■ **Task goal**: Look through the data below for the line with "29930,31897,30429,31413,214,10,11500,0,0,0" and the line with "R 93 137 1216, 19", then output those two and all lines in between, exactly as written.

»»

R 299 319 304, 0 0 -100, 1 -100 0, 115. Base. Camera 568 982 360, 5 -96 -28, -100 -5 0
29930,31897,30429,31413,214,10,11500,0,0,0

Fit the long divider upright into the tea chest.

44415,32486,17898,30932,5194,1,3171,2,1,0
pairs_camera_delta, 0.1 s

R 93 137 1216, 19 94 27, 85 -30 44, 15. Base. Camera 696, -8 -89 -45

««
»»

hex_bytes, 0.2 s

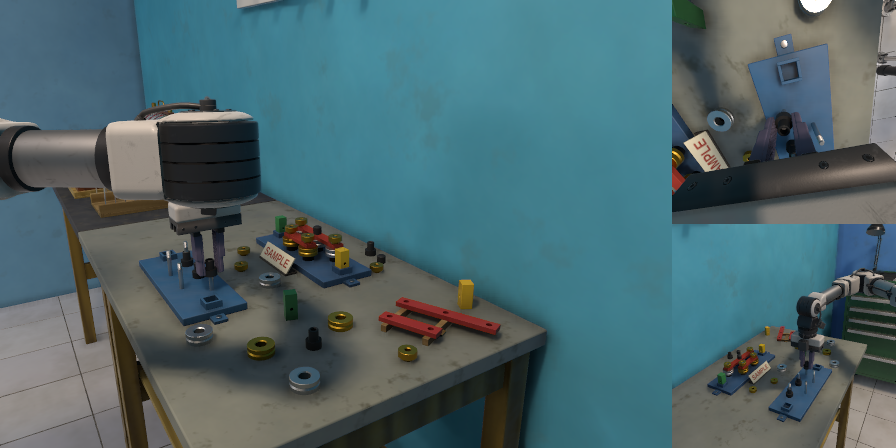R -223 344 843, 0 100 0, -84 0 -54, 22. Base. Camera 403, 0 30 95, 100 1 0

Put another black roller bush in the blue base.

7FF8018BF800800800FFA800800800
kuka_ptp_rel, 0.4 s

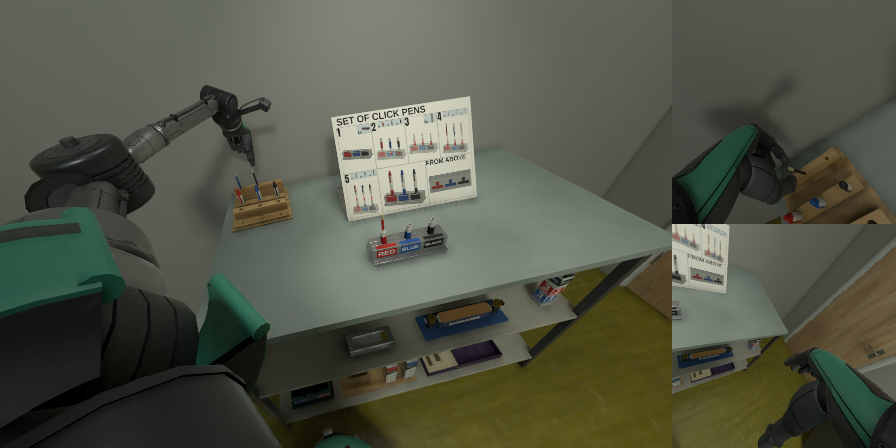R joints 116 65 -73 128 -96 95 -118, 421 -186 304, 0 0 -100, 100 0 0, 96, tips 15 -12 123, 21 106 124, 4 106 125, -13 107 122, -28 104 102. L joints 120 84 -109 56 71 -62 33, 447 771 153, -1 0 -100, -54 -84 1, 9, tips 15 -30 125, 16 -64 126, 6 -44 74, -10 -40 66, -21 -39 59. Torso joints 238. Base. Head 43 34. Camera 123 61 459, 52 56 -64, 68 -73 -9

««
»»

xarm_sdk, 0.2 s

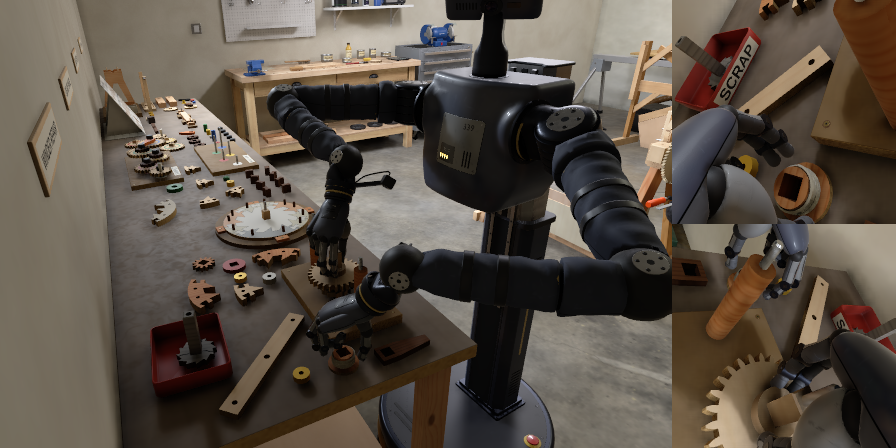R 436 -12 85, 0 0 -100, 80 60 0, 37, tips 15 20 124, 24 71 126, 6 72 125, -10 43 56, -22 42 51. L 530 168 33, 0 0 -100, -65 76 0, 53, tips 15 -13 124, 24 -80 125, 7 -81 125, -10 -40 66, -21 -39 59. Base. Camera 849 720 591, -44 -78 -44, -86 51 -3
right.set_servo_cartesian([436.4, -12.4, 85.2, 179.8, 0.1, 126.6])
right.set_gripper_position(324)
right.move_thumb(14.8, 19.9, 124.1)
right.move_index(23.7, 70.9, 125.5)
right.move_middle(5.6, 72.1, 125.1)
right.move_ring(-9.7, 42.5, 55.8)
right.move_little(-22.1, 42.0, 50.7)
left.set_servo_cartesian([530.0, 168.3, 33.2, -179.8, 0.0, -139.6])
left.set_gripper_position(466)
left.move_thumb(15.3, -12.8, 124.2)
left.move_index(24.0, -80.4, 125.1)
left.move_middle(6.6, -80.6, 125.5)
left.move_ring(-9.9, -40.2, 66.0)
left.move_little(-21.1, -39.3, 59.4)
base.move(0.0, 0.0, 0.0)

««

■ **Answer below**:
29930,31897,30429,31413,214,10,11500,0,0,0

Fit the long divider upright into the tea chest.

44415,32486,17898,30932,5194,1,3171,2,1,0
pairs_camera_delta, 0.1 s

R 93 137 1216, 19 94 27, 85 -30 44, 15. Base. Camera 696, -8 -89 -45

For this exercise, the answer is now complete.